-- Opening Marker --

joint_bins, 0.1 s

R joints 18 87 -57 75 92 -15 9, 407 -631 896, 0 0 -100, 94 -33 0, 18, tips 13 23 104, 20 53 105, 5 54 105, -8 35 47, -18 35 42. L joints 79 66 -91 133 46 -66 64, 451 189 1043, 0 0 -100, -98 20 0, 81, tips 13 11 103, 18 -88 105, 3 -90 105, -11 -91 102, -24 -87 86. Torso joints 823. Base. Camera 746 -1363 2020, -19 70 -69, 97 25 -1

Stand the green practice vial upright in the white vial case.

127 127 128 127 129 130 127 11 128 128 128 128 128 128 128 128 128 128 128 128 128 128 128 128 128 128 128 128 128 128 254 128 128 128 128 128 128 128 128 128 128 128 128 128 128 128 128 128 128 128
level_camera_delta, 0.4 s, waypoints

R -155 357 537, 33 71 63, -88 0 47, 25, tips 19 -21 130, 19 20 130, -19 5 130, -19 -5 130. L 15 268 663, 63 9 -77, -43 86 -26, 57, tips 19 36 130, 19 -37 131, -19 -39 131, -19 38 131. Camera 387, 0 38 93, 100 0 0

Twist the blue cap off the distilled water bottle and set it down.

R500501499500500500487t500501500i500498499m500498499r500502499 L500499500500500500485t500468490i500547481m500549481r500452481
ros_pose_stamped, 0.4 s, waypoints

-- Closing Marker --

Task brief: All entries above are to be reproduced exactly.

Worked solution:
joint_bins, 0.1 s

R joints 18 87 -57 75 92 -15 9, 407 -631 896, 0 0 -100, 94 -33 0, 18, tips 13 23 104, 20 53 105, 5 54 105, -8 35 47, -18 35 42. L joints 79 66 -91 133 46 -66 64, 451 189 1043, 0 0 -100, -98 20 0, 81, tips 13 11 103, 18 -88 105, 3 -90 105, -11 -91 102, -24 -87 86. Torso joints 823. Base. Camera 746 -1363 2020, -19 70 -69, 97 25 -1

Stand the green practice vial upright in the white vial case.

127 127 128 127 129 130 127 11 128 128 128 128 128 128 128 128 128 128 128 128 128 128 128 128 128 128 128 128 128 128 254 128 128 128 128 128 128 128 128 128 128 128 128 128 128 128 128 128 128 128
level_camera_delta, 0.4 s, waypoints

R -155 357 537, 33 71 63, -88 0 47, 25, tips 19 -21 130, 19 20 130, -19 5 130, -19 -5 130. L 15 268 663, 63 9 -77, -43 86 -26, 57, tips 19 36 130, 19 -37 131, -19 -39 131, -19 38 131. Camera 387, 0 38 93, 100 0 0

Twist the blue cap off the distilled water bottle and set it down.

R500501499500500500487t500501500i500498499m500498499r500502499 L500499500500500500485t500468490i500547481m500549481r500452481
ros_pose_stamped, 0.4 s, waypoints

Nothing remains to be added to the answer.